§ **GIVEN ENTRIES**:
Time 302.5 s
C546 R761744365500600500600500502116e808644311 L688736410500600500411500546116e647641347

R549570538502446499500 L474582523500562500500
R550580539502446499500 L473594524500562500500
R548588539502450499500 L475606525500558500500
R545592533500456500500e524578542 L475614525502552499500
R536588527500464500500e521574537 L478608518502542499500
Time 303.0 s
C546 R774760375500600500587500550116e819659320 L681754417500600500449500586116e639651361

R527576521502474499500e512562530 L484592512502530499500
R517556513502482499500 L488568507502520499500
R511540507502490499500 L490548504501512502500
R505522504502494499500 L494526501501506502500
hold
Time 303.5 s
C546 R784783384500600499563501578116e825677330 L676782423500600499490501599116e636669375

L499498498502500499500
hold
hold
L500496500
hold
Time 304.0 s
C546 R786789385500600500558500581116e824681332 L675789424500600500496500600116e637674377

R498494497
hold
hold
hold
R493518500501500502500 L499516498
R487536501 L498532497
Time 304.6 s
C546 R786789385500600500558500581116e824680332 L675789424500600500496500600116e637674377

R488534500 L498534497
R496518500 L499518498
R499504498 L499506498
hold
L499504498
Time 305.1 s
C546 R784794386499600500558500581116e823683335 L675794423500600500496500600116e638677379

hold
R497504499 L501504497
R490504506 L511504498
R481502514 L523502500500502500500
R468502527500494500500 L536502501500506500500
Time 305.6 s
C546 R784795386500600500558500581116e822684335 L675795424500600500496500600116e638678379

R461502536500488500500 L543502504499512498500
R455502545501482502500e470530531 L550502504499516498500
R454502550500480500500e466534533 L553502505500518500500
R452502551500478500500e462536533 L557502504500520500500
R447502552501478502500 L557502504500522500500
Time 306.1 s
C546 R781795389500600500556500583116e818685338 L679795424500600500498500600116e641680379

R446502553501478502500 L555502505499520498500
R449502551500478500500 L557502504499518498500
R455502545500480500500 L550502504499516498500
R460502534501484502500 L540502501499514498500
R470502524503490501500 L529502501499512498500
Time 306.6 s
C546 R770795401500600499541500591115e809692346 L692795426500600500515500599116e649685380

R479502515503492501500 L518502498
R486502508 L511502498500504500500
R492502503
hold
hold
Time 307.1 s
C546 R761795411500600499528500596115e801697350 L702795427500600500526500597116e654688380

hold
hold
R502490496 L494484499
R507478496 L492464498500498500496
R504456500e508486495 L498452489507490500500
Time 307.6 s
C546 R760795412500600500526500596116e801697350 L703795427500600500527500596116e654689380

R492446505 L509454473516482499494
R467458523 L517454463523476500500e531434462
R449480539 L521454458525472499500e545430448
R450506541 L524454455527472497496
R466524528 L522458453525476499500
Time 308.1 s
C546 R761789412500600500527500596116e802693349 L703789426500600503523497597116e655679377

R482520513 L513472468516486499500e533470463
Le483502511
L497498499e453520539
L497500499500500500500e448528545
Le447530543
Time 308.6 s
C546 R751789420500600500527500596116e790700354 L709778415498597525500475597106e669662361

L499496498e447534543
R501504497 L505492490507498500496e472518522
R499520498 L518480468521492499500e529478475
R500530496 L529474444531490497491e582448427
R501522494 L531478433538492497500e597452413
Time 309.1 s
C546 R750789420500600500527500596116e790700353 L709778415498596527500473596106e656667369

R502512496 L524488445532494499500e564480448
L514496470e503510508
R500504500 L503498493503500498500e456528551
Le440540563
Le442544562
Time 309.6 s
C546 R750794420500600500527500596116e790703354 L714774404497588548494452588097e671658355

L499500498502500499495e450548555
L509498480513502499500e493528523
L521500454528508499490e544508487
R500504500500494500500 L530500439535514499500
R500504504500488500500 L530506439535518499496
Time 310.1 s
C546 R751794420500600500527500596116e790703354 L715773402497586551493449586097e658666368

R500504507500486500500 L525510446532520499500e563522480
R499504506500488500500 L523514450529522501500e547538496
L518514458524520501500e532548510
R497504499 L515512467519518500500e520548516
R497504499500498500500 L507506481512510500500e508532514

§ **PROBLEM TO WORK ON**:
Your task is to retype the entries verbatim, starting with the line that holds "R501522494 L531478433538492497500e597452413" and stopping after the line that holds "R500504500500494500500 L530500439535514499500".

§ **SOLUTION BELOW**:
R501522494 L531478433538492497500e597452413
Time 309.1 s
C546 R750789420500600500527500596116e790700353 L709778415498596527500473596106e656667369

R502512496 L524488445532494499500e564480448
L514496470e503510508
R500504500 L503498493503500498500e456528551
Le440540563
Le442544562
Time 309.6 s
C546 R750794420500600500527500596116e790703354 L714774404497588548494452588097e671658355

L499500498502500499495e450548555
L509498480513502499500e493528523
L521500454528508499490e544508487
R500504500500494500500 L530500439535514499500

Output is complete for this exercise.